Now a few words on the acquisitions we announced during Q2. As part of our efforts to effectively deploy capital, we look at acquisitions primarily in two ways: first, as a way to add certain specific technologies or expertise to gain speed versus our own internal development; second, as a way to bring in products which we can leverage more broadly in the rest of our businesses and sales channels. We continue to have a very fragmented and rational approach as it relates to value creation through strategic transactions, a process we have applied to the benefit of our shareholders in recent time.
Earlier, Rajeev mentioned the acquisitions we announced in Q2. We believe all of these announcements are consistent with our M&A approach and our commitment to effectively deploy capital.

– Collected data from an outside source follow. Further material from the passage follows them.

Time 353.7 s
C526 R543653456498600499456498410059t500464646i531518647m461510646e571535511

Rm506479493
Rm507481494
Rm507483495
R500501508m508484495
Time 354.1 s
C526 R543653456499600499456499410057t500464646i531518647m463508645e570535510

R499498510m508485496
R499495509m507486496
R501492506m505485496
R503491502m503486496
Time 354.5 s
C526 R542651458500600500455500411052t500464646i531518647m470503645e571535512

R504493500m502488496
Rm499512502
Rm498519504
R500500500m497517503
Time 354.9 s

In closing, I’m pleased with the progress we have made in Q2, having closed the transaction with Microsoft at the end of April. We delivered a strong quarter, particularly in Networks, and are highly focused on capitalizing on the value creation opportunities we see ahead of us across all of our three businesses.
And with that, I’ll hand over to Matt for Q&A.
Matt Shimao – Head of Investor Relations
Thank you, Timo. For the Q&A session, we’ll extend the time a bit. Thank you for bearing with the technical difficulties. But please limit yourself to one question only. Carmen, please go ahead.